Today I’m sharing with you my vintage Polaroid Land Model 80A camera that was made from 1957-59 by the Polaroid Company. The Model 80a land camera uses Type 30 series roll film that hasn’t been produced since the 1960s. It’s a metal and plastic camera with a glass lens and three shutter modes 1/25, 1/100 and bulb. The 80a has 3 exposures mode that use the EV scale system instead of the usual f/ stops but it translates to f/8, f/11 and f/16. It also has a viewfinder at the top of the camera and has a metal cover that extends to exposure the lens in an accordion style. To take photos you use the metal tab to the right of the lens when extended. Like other accordion cameras it has a metal stand that extends down when the bellows have been moved out so you can balance the camera vertically. It also has a hot shoe flash which isn’t common in many Polaroid cameras. I don’t know if the camera will work with modern hot shoe flash as I haven’t tried. The main reason I actually bought this camera is because of the amazing bellows and the lens plate that is shaped much like juke box (or at least I think so).
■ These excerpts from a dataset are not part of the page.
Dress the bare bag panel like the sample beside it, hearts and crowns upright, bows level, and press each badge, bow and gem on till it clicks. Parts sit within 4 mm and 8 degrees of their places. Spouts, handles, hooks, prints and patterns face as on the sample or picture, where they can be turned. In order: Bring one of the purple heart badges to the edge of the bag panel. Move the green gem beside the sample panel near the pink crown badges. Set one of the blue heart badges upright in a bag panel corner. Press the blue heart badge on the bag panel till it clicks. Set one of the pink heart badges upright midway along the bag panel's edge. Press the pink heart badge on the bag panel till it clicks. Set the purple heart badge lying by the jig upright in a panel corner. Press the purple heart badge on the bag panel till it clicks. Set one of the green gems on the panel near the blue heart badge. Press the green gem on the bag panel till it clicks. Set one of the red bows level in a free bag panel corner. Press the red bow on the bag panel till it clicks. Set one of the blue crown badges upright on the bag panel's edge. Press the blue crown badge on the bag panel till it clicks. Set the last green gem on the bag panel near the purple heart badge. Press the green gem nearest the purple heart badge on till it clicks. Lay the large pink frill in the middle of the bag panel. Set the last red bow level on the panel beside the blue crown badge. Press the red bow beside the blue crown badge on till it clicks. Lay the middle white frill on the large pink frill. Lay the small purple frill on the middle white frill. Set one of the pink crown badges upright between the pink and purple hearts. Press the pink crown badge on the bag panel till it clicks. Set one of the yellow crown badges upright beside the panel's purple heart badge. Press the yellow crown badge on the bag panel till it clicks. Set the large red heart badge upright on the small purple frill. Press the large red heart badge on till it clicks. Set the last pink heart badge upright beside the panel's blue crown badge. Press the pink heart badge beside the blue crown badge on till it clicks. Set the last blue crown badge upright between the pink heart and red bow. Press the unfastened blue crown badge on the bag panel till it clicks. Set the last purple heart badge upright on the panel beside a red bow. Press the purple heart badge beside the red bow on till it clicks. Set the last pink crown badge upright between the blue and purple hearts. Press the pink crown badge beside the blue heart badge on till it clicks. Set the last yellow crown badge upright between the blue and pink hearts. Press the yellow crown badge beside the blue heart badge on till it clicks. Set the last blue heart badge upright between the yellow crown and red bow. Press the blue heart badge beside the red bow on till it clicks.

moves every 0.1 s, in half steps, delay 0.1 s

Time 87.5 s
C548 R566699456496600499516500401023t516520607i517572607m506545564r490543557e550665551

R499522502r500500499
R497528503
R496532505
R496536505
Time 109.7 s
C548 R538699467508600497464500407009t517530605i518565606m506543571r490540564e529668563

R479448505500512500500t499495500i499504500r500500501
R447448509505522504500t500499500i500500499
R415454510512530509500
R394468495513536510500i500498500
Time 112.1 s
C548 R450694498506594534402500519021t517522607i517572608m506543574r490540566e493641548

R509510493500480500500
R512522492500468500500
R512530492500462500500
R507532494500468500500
It has a really unique retro vibe about it that I just had to have it even though it can’t be used any more to take instant photography. There is a tutorial here, that shows you how to convert it to use 120 film but I doubt I will ever do that as this camera is a beast (it weighs so much) and I’m not a big fan of permanently destroying a camera even though there will never be film available for it again. In fact it’s one of the few cameras I own that isn’t able to be used anymore but again who could resist its amazing design?

Polaroid Land 80A (8) Polaroid Land 80A (3)Polaroid Land 80A (7)Polaroid Land 80A (2) Polaroid Land 80A (6)I love the inside of the Polaroid 80a.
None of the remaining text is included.